Ana Cristina Marques, Observador, 27 de Fevereiro de 2016
Ana Rita Cavaco, bastonária da Ordem dos Enfermeiros, revelou num programa de rádio que já assistiu a casos de eutanásia nos hospitais públicos. «Eu não estou a chocar ninguém.»
A eutanásia já é praticada nos hospitais públicos. Quem o disse foi Ana Rita Cavaco, bastonária da Ordem dos Enfermeiros, durante o programa Em Nome da Lei, emitido na rádio Renascença. A responsável pela Ordem dos Enfermeiros admitiu ter conhecimento de casos em que médicos sugeriram administrar insulina a doentes terminais, de maneira a provocar-lhes o coma e, consequentemente, a morte.

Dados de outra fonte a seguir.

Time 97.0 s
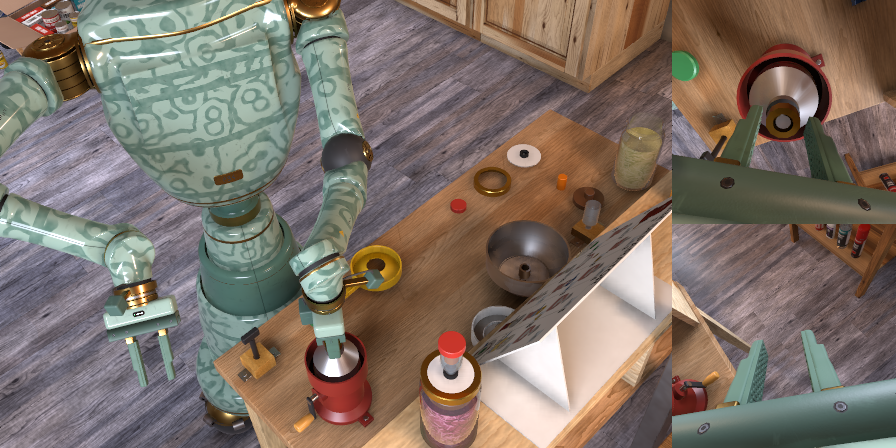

«Vivi situações pessoalmente, não preciso de ir buscar outros exemplos, em que houve médicos que sugeriram, por exemplo, administrar insulina àqueles doentes para lhes provocar um coma insulínico», revelou Ana Rita Cavaco.
Perante esta declaração, a jornalista confrontou a bastonária, questionando-a sobre se as situações descritas aconteceram, ou não, no Sistema Nacional de Saúde. «Sim, como é óbvio», responde Ana Rita Cavaco. «Eu não estou a chocar ninguém, porque quem nos está a ouvir e trabalha no SNS sabe que estas coisas acontecem por debaixo do pano. Portanto, vamos falar abertamente sobre isto», continuou.
Ana Rita Cavaco, bastonária da Ordem dos Enfermeiros |
A responsável pelos enfermeiros alegou que não é a única pessoa a afirmá-lo publicamente. «Há mais figuras públicas que o admitiram. Acho que vale a pena admitirmos que há coisas que, enquanto sociedade, não estão legalizadas ou legisladas e que, portanto, escondemos.»
Ana Rita Cavaco está entre as pessoas que já assinaram a petição Direito a Morrer com Dignidade, divulgada no início de Fevereiro. Da lista de signatários destacam-se, entre artistas, cientistas e políticos, a ex-ministra da Justiça, Paula Teixeira da Cruz, e o antigo presidente da Câmara Municipal do Porto, Rui Rio.
«A Morte Assistida é um direito do doente que sofre e a quem não resta outra alternativa, por ele tida como aceitável ou digna, para pôr termo ao seu sofrimento. É um último recurso, uma última liberdade, um último pedido que não se pode recusar a quem se sabe estar condenado. Nestas circunstâncias, a Morte Assistida é um acto compassivo e de beneficência», lê-se na respectiva petição.
Do outro lado da barricada está a médica e deputada do CDS Isabel Galriça Neto que, no mesmo programa de rádio emitido pela Renascença, argumentou que a eutanásia não é um tratamento ou um assunto médico:
«Isto não é um tratamento médico. Isto não é um assunto médico, não é. Os médicos servem para ajudar a viver. Outro equívoco que não podemos ter é a ideia de que a eutanásia acaba com o sofrimento. A eutanásia acaba com a vida, ponto final parágrafo».
Galriça Neto defende que ainda que o manifesto faz uso de um «eufemismo perigosíssimo», uma vez que «diz acabar com a vida de pessoas com uma doença incurável e em sofrimento profundo», algo que a deputada não considera ser igual a dizer que essas pessoas «estão no fim da sua vida».
Já o padre Vítor Feytor Pinto, também convidado do programa, disse que o manifesto assenta num «erro terrivelmente ilusório» ao chamar morte assistida à eutanásia.
«A morte digna é a morte assistida. Assistida com cuidados eficazes, com a companhia da família, com a terapia de compaixão indispensável, com os apoios religiosos a que todo o doente tem direito na religião que pratica. Tudo isso é que é a morte assistida. Não é a precipitação da morte», conclui.